I beg you will not consider this a prossecution, or persecution of yourself. As you had learned that I was dissatisfied, I have thought it best to kindly tell you why.

(taken from here; for the original, look here)

Although Lincoln never sent this letter, it reflects his state of mind when he learned that Meade had failed to attack Lee at Williamsport.

George G. Meade will always be second-guessed for his performance between July 3 and July 13, 1863. He has his defenders and detractors. But what most people overlook is how Lincoln’s impression of Meade (and Meade’s impression of Lincoln) developed over that period. It never became a bond of respect or trust.

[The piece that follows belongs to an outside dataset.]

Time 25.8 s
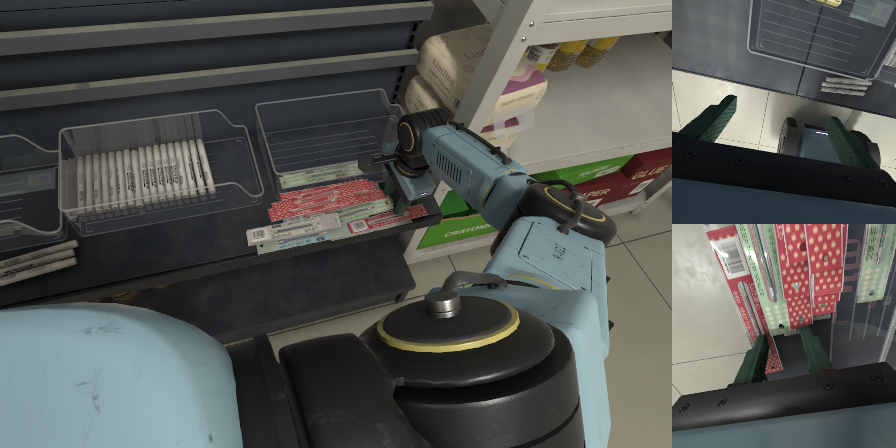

Some of that is due to Lincoln. It appears that Lincoln took the assessments of Herman Haupt and Dan Sickles (who was even then spinning a tall tale) at face value. That meant he saw Meade as cautious and cut from McClellan cloth. In turn that meant that he was primed to read Meade’s congratulatory order, with his phrase about “driving the enemy from our soil,” as he did (although one will recall that one of the reasons Lincoln supposedly named Meade to command the Army of the Potomac was because Pennsylvania was Meade’s soil).

A little of this is due to Meade, whose wording on the order was injudicious. Meade was well aware of Lincoln’s tendency to insert himself in command matters, and he had seen it firsthand that spring during the president’s visits to the Army of the Potomac. A little more caution in one’s choice of words might have been wise.

A great deal of this is due to intermediaries. Sickles’s purpose was obvious: he played the role first performed by Hooker after Antietam. Haupt’s skills were impressive, but it seems he was becoming expert at being an armchair general. aaaaand then there’s Henry W. Halleck. On July 7, as Gideon Welles tells us, Lincoln met with Halleck in an effort to spur Meade into action; Halleck snapped back to the effect that he did not agree … but then prodded Meade, anyway, in two telegrams, the second of which conveyed the news that Lincoln was “urgent and anxious.” In response Meade tried to moderate expectations and informed Halleck that the general in chief was operating on bad intelligence. Halleck took the hint and on July 10 advised Meade to await reinforcements before he attacked.

On July 14 Halleck informed Meade of Lincoln’s “great dissatisfaction” at the news that Lee had recrossed the Potomac. Meade responded by asking to be relieved.  Halleck backed away and said that Meade should take his message as encouragement and not a reprimand.

In short, Halleck defended Meade to Lincoln, then fed Meade news about Lincoln’s dissatisfaction … which left Meade wondering what Lincoln wanted him to do. Lincoln seems to have believed that anyone (including himself) could have launched an attack that would have succeeded in destroying Lee and bringing the war to an end, and that the reason this had not happen lay somewhere in the collective mind of the officer corps of the Army of the Potomac not to fight as hard as one might to preserve the chances for an easy peace (a sentiment reinforced by Welles).

Much is made of the fact that Lincoln chose not to send this letter to Meade, but it would not have surprised Meade had he read it, given Halleck’s messages.

Someday folks are going to have to understand that, whatever one makes of the commanders of the Army of the Potomac, it wasn’t all about them.